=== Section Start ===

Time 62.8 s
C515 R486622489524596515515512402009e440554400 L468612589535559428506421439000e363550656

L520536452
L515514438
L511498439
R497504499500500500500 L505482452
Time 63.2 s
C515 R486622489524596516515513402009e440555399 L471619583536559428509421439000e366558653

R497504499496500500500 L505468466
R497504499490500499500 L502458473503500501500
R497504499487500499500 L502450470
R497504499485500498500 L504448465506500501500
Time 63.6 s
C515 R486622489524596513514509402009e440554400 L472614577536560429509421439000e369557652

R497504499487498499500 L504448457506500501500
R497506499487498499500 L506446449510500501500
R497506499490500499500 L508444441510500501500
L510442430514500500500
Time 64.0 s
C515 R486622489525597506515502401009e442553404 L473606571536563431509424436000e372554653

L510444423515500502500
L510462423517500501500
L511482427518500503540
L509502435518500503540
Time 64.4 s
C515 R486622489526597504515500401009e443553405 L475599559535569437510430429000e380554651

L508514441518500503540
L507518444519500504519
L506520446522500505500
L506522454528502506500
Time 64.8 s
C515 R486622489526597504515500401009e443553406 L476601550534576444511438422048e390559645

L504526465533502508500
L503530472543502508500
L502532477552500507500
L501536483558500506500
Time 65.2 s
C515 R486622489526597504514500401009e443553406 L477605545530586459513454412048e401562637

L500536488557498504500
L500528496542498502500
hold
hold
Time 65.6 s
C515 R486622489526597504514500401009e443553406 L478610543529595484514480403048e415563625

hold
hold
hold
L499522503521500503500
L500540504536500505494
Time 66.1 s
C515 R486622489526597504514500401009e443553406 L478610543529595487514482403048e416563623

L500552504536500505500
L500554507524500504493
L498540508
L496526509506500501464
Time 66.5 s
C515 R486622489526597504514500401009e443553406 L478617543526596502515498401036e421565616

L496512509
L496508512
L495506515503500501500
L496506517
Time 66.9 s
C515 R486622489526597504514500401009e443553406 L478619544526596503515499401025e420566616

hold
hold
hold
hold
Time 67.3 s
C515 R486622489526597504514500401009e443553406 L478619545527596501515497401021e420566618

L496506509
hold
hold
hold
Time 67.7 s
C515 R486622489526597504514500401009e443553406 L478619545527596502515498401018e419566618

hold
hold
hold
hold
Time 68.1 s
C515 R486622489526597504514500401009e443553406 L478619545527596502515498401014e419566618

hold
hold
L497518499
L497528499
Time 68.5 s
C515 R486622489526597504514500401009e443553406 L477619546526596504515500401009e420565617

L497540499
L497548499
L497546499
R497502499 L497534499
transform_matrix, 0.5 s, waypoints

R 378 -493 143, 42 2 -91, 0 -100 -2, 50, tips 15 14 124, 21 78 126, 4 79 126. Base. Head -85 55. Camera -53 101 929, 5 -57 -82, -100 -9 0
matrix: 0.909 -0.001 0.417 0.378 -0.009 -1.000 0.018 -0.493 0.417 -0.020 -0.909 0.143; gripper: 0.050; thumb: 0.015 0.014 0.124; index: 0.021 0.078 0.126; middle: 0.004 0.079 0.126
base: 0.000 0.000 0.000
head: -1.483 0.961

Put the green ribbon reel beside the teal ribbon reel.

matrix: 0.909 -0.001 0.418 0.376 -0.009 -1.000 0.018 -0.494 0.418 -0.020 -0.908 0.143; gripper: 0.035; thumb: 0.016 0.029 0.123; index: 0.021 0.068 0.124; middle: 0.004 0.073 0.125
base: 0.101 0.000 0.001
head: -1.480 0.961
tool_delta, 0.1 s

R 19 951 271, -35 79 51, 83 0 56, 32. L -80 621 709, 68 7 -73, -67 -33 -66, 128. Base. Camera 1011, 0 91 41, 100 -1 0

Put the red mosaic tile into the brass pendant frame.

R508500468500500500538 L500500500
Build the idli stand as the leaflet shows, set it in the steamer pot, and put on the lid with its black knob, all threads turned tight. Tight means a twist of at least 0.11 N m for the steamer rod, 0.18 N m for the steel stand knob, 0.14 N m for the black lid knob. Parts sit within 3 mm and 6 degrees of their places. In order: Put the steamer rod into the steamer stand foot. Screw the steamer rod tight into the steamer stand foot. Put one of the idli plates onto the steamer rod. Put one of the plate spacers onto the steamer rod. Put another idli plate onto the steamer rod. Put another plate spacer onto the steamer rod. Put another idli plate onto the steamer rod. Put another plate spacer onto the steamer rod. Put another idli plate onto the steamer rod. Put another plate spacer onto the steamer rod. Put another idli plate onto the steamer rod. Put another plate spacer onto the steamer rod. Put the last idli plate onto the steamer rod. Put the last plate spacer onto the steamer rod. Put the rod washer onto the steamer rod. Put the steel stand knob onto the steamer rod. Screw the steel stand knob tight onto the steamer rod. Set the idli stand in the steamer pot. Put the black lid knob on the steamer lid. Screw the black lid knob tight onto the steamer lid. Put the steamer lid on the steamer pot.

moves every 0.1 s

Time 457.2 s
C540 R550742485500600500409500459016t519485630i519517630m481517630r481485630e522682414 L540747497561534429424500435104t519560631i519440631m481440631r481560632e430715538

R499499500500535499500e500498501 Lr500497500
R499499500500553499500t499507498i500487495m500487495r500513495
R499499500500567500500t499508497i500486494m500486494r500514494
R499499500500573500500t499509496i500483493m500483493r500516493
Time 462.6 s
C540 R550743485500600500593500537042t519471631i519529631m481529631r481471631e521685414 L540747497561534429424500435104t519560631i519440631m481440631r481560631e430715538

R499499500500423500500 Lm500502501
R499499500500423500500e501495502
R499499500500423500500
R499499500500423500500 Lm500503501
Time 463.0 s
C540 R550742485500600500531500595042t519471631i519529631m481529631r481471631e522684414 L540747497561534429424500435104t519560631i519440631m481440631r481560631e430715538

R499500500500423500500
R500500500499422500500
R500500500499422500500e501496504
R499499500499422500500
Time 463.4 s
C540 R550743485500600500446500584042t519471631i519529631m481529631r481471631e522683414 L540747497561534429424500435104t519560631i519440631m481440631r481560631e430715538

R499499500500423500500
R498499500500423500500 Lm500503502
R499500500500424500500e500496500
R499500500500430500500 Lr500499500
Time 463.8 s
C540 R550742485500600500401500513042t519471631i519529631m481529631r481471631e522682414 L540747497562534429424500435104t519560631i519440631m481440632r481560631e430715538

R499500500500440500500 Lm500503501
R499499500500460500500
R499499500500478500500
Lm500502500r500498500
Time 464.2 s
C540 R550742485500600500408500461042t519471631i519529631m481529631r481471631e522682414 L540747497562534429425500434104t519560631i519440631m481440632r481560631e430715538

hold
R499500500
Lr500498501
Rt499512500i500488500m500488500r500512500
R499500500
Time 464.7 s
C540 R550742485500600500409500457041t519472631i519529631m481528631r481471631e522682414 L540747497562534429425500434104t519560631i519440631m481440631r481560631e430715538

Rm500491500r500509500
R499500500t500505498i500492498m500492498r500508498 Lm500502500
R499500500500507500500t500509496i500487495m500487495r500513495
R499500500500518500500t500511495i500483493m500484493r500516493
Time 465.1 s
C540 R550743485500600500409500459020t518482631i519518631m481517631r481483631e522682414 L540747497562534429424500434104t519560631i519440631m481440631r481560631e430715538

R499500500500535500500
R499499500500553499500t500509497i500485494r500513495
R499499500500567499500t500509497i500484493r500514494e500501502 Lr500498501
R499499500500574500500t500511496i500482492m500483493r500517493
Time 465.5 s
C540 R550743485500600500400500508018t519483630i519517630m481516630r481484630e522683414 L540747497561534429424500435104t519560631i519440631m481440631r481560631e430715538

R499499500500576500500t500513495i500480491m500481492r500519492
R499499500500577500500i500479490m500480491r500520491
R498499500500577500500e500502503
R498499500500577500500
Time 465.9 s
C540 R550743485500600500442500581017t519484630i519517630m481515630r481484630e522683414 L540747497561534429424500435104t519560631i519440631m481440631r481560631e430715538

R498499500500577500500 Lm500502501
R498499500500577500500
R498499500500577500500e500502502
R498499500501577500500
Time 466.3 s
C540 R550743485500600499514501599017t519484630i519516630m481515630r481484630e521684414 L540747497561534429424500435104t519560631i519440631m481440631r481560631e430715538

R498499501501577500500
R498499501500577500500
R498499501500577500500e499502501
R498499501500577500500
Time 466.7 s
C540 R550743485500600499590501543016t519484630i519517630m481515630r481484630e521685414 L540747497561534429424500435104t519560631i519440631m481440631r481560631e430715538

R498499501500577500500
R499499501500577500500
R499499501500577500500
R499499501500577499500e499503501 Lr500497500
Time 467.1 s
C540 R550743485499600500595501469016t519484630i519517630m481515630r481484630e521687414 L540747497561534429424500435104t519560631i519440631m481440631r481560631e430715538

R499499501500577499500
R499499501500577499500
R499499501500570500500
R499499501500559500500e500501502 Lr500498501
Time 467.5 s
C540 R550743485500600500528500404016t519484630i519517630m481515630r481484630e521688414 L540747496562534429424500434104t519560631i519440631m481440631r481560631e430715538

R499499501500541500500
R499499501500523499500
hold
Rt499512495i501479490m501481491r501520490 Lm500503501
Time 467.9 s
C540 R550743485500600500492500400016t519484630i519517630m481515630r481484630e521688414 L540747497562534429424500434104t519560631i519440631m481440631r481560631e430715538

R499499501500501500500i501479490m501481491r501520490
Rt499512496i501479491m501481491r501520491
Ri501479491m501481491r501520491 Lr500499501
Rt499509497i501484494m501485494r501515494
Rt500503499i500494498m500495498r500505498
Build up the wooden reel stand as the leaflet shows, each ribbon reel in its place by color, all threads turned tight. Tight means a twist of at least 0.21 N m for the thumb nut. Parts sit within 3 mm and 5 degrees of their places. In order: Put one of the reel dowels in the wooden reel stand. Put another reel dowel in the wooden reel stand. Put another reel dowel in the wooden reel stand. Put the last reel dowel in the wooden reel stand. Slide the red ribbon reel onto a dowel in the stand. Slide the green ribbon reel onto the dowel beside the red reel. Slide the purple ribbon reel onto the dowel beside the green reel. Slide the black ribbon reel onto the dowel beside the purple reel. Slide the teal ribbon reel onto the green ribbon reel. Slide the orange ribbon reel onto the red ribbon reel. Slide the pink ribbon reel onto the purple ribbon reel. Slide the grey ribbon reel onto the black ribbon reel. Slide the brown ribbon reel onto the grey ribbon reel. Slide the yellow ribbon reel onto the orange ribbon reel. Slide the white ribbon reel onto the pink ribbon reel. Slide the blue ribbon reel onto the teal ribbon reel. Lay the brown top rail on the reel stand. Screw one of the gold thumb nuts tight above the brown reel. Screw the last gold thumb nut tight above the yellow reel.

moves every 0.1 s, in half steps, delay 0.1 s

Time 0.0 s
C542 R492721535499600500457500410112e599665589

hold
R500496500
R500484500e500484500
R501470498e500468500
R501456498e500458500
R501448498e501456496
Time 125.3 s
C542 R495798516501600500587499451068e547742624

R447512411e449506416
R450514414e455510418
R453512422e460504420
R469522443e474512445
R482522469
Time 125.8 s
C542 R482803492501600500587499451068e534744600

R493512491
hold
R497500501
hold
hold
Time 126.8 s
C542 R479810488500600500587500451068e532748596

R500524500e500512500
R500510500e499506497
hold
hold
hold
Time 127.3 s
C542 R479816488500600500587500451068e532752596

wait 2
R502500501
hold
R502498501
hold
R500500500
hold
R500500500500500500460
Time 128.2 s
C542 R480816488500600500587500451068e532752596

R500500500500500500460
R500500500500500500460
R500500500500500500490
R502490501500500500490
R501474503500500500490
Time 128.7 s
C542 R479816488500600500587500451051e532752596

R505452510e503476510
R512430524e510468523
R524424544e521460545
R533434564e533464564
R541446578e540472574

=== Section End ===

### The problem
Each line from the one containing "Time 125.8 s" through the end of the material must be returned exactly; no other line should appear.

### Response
Time 125.8 s
C542 R482803492501600500587499451068e534744600

R493512491
hold
R497500501
hold
hold
Time 126.8 s
C542 R479810488500600500587500451068e532748596

R500524500e500512500
R500510500e499506497
hold
hold
hold
Time 127.3 s
C542 R479816488500600500587500451068e532752596

wait 2
R502500501
hold
R502498501
hold
R500500500
hold
R500500500500500500460
Time 128.2 s
C542 R480816488500600500587500451068e532752596

R500500500500500500460
R500500500500500500460
R500500500500500500490
R502490501500500500490
R501474503500500500490
Time 128.7 s
C542 R479816488500600500587500451051e532752596

R505452510e503476510
R512430524e510468523
R524424544e521460545
R533434564e533464564
R541446578e540472574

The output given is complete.